Ce que révèlent ces écoutes, en même temps que ces données saisissantes, est cependant plus subtil. L’enquête en spirale, s’étirant dans le temps et les lieux, rappelle dans sa longueur le temps nécessaire à une véritable attention au vivant. À la sollicitation perpétuelle de notre vision, Les audionautes propose le récit d’une alternative : suivre un sens qui ouvre un régime d’attention moins commun, qui rappelle que le monde n’est pas aussi disponible qu’on aime à l’imaginer. Écouter le vivant engage un véritable effort de perception. Prendre le temps de dire le détail du monde sonore, le laisser résonner, pour reprendre l’image de Hartmut Rosa, est aussi une manière de contourner le danger d’une perception trop superficielle.

Contribuez à l’indépendance de notre espace critique

S’ouvrir à la sonosphère conduit à faire l’expérience de la lente discrimination des sons et rappelle que l’immédiateté du sensible va de pair avec le temps et les savoirs nécessaires à leur discernement et à leur compréhension. Le monde sonore ne se découpe pas spontanément en paysages identifiables. L’apprentissage de l’écoute s’inscrit dans une interaction constante entre perception et connaissance, que les visites de l’autrice dans différentes institutions de recherche montrent bien. L’attention au monde sonore n’est ni contemplation passive ni émerveillement naïf, elle engage tout l’être dans un effort de présence et de déchiffrement.

L’ouvrage de Caroline Audibert rappelle ainsi, en passant par une brève mais éclairante histoire phylogénétique et ontogénétique de l’audition, que celle-ci possède des particularités sensibles uniques. On prête attention au spectre des ondes qui traversent, inaperçues, certaines espèces et parviennent à d’autres, créant des mondes différents dans notre monde partagé. On s’attarde sur ce sens qui traverse les obstacles, on perçoit ce qui se cache, on capte les vibrations invisibles du vivant. C’est par ce travail que réapprendre à écouter ouvre une voie pour habiter le monde différemment, s’y relier autrement.

Un fil ténu mais essentiel court tout au long du livre.

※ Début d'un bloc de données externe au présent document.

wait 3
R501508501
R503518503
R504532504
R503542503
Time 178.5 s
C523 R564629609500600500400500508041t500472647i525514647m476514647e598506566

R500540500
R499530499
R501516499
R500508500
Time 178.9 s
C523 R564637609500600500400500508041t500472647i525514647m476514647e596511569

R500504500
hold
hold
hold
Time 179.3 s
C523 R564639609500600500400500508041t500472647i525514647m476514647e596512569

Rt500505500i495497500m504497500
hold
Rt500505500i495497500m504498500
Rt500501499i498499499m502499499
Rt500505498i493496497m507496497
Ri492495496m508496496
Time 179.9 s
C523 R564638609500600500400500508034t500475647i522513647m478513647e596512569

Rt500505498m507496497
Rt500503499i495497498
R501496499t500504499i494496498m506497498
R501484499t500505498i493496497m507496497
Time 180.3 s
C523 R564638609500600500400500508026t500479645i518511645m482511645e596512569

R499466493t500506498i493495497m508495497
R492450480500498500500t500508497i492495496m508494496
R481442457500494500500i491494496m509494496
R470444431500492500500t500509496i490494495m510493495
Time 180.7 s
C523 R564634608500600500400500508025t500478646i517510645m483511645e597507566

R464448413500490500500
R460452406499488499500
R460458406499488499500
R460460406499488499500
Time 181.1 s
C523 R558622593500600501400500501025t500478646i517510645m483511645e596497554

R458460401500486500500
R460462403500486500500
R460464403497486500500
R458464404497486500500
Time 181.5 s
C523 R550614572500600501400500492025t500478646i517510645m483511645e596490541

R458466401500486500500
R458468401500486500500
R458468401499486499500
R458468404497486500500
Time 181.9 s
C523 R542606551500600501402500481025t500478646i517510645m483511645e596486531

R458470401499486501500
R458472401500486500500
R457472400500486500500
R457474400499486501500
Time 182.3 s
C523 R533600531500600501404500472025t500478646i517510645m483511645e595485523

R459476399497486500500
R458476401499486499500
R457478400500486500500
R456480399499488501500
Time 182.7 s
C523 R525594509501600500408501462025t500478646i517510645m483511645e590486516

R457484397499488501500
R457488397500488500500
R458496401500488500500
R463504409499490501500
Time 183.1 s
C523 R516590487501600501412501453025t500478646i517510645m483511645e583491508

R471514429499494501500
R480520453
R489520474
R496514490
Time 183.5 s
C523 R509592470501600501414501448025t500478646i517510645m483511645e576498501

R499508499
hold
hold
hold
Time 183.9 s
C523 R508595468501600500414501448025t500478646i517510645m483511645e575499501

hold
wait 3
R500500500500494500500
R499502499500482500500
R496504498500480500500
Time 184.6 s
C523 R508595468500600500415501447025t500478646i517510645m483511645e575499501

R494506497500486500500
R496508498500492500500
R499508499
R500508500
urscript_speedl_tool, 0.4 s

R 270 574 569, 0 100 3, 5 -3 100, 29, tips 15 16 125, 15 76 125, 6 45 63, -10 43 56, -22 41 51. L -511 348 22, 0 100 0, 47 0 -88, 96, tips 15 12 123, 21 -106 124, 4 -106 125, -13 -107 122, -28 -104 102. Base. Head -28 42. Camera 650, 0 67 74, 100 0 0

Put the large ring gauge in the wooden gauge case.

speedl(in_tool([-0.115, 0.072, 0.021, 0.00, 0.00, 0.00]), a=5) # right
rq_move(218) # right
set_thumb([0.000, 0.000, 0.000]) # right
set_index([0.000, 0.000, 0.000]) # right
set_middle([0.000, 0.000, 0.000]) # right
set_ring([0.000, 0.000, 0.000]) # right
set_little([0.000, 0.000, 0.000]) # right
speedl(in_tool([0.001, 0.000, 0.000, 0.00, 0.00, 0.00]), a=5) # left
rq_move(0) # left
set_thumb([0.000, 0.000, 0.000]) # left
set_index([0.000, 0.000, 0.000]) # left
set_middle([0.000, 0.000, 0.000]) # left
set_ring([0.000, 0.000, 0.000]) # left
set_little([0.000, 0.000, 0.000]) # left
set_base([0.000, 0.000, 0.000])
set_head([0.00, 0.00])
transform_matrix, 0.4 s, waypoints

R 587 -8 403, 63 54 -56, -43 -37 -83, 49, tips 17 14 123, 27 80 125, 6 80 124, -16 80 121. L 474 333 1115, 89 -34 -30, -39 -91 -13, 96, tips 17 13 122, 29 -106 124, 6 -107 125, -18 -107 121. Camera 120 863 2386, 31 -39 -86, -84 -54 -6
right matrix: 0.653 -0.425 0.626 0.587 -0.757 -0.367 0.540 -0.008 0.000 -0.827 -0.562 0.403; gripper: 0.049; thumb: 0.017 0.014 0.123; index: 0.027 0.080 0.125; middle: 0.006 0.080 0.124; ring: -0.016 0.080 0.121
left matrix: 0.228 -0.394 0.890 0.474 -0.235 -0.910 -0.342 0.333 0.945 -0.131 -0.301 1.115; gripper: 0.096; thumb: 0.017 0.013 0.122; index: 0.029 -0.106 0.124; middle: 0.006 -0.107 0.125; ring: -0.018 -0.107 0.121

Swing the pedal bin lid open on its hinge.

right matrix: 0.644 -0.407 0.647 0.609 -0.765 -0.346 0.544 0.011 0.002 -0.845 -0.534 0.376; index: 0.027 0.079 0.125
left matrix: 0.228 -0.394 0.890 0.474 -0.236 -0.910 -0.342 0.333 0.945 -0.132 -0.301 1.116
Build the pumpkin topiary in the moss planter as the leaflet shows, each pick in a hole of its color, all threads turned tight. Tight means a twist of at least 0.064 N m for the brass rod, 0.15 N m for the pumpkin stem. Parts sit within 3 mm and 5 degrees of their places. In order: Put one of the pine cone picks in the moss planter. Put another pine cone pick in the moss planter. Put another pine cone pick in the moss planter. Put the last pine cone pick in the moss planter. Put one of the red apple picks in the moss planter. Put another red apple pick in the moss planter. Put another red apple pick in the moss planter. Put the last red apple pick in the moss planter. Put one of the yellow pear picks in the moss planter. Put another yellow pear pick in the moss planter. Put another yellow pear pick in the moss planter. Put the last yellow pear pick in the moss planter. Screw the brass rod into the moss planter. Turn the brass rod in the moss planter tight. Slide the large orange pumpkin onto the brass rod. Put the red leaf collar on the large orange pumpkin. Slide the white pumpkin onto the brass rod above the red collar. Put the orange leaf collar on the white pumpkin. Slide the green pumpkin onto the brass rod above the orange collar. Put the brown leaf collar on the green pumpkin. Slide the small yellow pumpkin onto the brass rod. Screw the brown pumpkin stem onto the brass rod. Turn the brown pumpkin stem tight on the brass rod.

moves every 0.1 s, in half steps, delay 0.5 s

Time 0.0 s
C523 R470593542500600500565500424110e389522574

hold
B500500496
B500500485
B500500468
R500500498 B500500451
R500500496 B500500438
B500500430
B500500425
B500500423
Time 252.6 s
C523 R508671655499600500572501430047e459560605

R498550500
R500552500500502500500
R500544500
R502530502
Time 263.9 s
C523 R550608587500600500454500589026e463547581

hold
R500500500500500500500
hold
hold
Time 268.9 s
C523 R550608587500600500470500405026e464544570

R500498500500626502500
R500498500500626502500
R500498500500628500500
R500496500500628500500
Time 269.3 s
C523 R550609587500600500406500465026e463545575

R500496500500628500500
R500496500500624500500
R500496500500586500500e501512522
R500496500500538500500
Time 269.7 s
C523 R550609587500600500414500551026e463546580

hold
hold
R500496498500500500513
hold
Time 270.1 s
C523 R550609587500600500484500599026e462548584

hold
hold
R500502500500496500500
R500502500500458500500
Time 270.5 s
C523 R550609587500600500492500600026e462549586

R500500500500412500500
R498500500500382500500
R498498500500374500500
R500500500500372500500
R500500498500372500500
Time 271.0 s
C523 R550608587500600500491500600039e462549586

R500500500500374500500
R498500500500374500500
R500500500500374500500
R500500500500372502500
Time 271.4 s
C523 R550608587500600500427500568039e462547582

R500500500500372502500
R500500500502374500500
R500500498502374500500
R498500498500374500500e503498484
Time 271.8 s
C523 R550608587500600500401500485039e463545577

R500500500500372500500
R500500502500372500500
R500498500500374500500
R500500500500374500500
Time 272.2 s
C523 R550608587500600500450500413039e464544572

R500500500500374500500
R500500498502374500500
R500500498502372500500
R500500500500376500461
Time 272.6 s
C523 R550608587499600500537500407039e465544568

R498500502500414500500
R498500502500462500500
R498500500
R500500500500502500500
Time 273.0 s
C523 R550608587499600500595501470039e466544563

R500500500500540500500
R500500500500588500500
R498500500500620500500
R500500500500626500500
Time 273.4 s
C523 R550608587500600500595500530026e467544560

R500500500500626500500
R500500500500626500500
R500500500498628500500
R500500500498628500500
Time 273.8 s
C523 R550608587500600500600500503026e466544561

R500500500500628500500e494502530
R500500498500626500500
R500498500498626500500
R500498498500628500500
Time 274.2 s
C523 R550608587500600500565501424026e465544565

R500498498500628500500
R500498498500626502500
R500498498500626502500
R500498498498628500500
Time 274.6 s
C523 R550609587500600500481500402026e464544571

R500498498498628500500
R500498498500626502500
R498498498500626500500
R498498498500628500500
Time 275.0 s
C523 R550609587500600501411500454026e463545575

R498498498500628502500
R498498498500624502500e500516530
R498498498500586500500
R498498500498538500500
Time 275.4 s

Le voyage initial et initiatique de l’autrice en Amazonie est un temps de réparation après de longs mois passés auprès d’une jeune sœur plongée dans le coma. Dans cette situation aux confins de la mort, où seul, peut-être, le son relie encore l’endormie au monde des vivants, l’y retient veut-on croire, on mesure autant la fragilité que le caractère vital de ce lien.

C’est peut-être en s’ancrant dans cette expérience intime que le récit de Caroline Audibert montre le mieux combien reconquérir des chemins d’attention au monde ne peut reposer uniquement sur des pratiques documentaires, si riches soient-elles, mais doit entrainer des bouleversements de nos agencements affectifs et perceptifs, seuls à même d’apporter des formes de réparations efficientes.